Tiens. Voilà un point qu’il me faudrait éclaircir avec Torf plus tard. Cela dit, s’il était effectivement arrivé avec deux jours de retard, ça expliquait aussi en partie pourquoi il avait eu autant les pétoches vis-à-vis de moi. Erinye eu un petit sourire en coin et continua :
– J’ai entendu une partie de ton briefing en douce. T’es toujours autant sur la défensive dès qu’on t’envoie en mission, je trouve ça amusant.
– Ah bon ? Pourtant ça ne m’amuse pas des masses moi. Répondis-je en ronchonnant.
– Bah, essaie de voir les bons côtés de la non-vie ! On est plus dur à tuer que les vivants.
– Va dire ça aux cendres de Drio.
– Drio c’était autre chose : il était pas crédible.
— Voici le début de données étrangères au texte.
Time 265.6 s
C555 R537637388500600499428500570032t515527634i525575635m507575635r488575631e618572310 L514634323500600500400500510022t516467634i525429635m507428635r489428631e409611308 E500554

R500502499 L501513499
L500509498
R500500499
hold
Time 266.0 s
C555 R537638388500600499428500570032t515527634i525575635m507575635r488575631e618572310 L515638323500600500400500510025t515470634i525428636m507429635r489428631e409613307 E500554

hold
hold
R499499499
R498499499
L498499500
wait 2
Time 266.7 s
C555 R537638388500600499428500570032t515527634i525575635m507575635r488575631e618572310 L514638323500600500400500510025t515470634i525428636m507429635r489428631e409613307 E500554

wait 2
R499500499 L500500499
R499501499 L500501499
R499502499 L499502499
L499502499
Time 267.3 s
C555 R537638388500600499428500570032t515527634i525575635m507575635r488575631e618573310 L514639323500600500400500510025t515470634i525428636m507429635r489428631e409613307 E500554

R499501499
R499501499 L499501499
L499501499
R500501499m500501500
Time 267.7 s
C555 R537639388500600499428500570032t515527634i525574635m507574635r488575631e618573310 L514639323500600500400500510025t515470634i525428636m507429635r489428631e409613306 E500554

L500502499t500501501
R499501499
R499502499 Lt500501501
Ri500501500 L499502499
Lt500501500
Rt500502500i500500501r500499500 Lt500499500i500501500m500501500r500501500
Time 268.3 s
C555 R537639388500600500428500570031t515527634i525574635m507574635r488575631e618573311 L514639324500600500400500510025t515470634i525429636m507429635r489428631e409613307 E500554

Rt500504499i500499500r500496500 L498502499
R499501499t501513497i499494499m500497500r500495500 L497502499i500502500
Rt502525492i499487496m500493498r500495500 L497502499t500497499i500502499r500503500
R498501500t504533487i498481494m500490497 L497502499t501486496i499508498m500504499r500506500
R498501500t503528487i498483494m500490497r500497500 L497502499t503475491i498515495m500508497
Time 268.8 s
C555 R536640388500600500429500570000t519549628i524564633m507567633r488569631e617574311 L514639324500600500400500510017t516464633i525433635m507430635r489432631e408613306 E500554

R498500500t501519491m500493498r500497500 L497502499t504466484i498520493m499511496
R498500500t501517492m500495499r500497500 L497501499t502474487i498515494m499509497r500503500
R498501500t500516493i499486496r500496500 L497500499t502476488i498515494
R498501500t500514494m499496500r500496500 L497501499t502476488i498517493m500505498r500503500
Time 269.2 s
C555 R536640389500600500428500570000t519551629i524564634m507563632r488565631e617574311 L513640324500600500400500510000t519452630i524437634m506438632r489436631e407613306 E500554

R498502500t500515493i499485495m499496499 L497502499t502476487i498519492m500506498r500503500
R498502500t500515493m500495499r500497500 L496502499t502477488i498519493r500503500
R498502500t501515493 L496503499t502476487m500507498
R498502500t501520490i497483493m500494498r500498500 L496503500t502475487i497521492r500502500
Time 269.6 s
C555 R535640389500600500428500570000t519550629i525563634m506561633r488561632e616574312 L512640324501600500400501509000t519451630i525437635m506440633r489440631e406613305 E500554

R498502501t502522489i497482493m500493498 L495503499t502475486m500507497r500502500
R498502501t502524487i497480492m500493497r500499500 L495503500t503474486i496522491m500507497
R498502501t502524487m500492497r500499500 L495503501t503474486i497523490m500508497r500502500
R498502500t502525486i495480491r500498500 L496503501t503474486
Et j’ai dit qu’on était plus résistant, pas immortel ! Enfin, si, on est immortels vu qu’on a plus à s’inquiéter de la vieillesse. Mais bon, tu vois ce que je veux dire.
– Oh, oui. Parfaitement. Confirmais-je, un peu navré.
– Ah, lala. Arrête de grincer s’il te plait. Allez, suivez nous, tu vas voir que tu as tord de t’inquiéter. Modig ?
Les deux Taurens interrompirent leur discussion, et Modig se tourna vers son binôme.
– Oui Erin ?
– On va aller devant la grande porte du camp, pour attendre les renforts.
– Entendu.
– Vous avez réussi à obtenir des renforts ? m’étonnais-je. Je croyais que tout le monde avait été réquisitionné.
– Presque tout le monde, oui. Me confirma Erinye. Mais j’ai réussi à trouver quelques personnes qui ne l’ont pas été. Elles ne devraient pas tarder d’ailleurs…
– Oh, de qui il s’agit au juste ?
– Tu verras bien ! répondit-elle en me faisant un clin d’oeil.